“How I Learned To ❤️ Unicode and Stop Worrying”

  by Giuseppe D’Angelo

Abstract

First released in 1991, the Unicode Standard is today the de-facto standard for text interexchange. Or is it?

How many times you’ve experienced bröken encodings when visiting a webpage? Isn’t it annoying that one just want to type some 𝓫𝓮𝓪𝓾𝓽𝓲𝓯𝓾𝓵 code, yet ends up with ṣ̋oṃ̋̋ẹ h̰o̽̽rr̰̽ḭ̰̽b̽l̽̽ḛ̰ g͓͝͝͝͝a͔͔͔͔r̖̖͋b͒͒͒a̔̔̔̔͟͟g͈͈͈͈͈̀̀̀̀̀e͇͇ͩͩͩͩͩ on the screen? 𝑾𝒉𝒚 𝒄𝒂𝒏’𝒕 𝒘𝒆 𝒋𝒖𝒔𝒕 𝒉𝒂𝒗𝒆 𝒔𝒊𝒎𝒑𝒍𝒆 𝒕𝒉𝒊𝒏𝒈𝒔?

The reason is: string handling is complicated.
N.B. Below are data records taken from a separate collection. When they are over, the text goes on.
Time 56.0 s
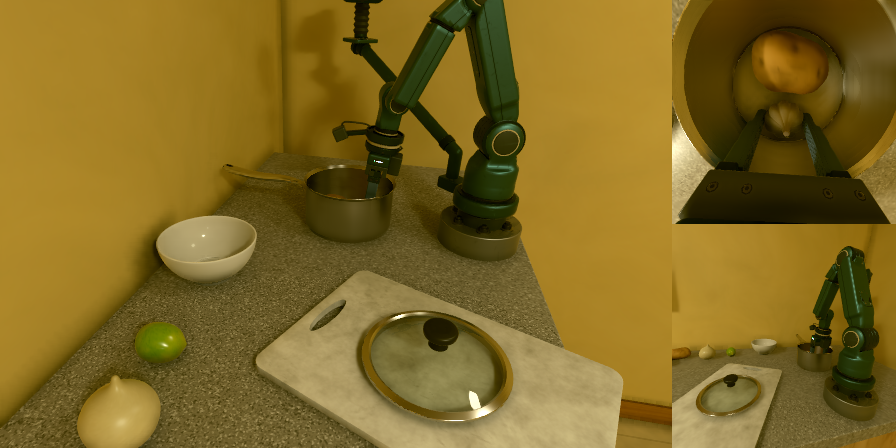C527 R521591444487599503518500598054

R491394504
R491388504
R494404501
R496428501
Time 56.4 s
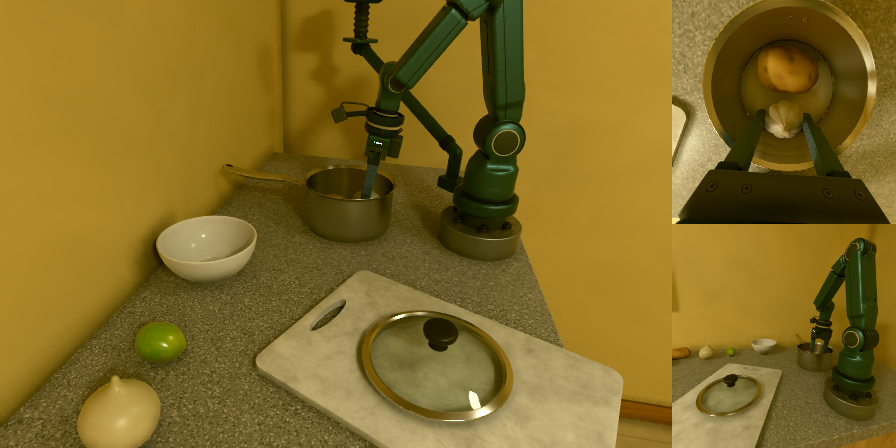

But don’t worry! The amazing minds at the Unicode consortium have all it figured out. We just have to 🔊 to their expert advice.
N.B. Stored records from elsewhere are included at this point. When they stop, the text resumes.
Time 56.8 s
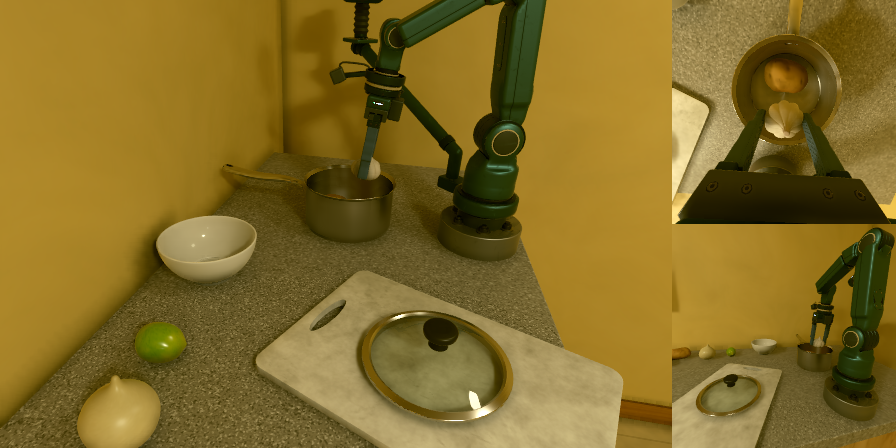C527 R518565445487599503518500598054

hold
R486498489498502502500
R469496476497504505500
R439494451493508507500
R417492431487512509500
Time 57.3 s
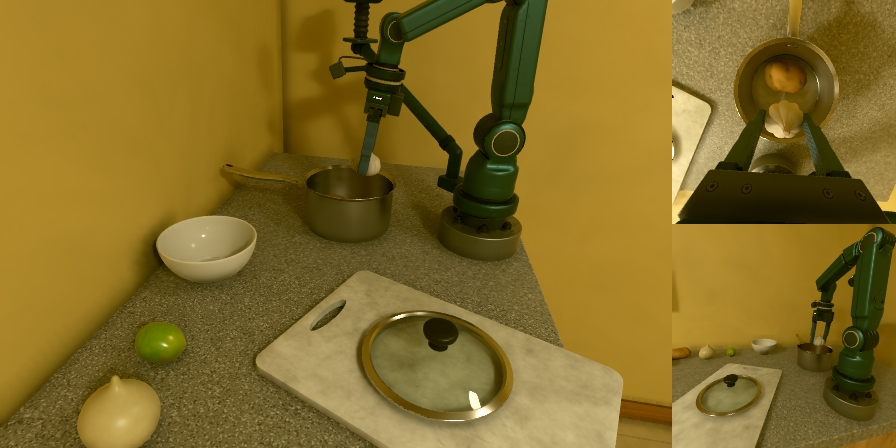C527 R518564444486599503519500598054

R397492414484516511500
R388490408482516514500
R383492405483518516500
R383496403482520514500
In this talk we will present the foundations of Unicode string handling when using Qt.
We will start from a quick explaination what the Unicode standard is all about, what it contains, and why its usage is necessary when building user interfaces. This will lead into discussing the low-level classes in standard C++ and Qt to store Unicode data: QChar, QString, and so on. We will see how they work, what’s their feature set, and especially how they map to Unicode concepts.
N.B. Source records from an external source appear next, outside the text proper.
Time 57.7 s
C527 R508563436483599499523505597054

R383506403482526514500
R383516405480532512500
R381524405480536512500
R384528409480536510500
We will then move on to some higher level facilities provided by Qt, such as classes and functions for collation, iteration over grapheme clusters, and locale-aware formatting. All of these features are necessary to build proper user interfaces.

At the end, the audience will have gained some more understanding about about the foundations of modern string handling, and how Qt immensily helps the developer to do the right thing.

About the speaker

Giuseppe D’Angelo KDABGiuseppe is an Approver of the Qt Project and a Senior Software Engineer at KDAB. He is a long time contributor to Qt, having used Qt and C++ since 2000. His contributions in Qt range from containers and regular expressions to GUI, Widgets and OpenGL. A free software passionate and UNIX specialist, before joining KDAB, Giuseppe organized conferences on open source around Italy. He holds a BSc in Computer Science.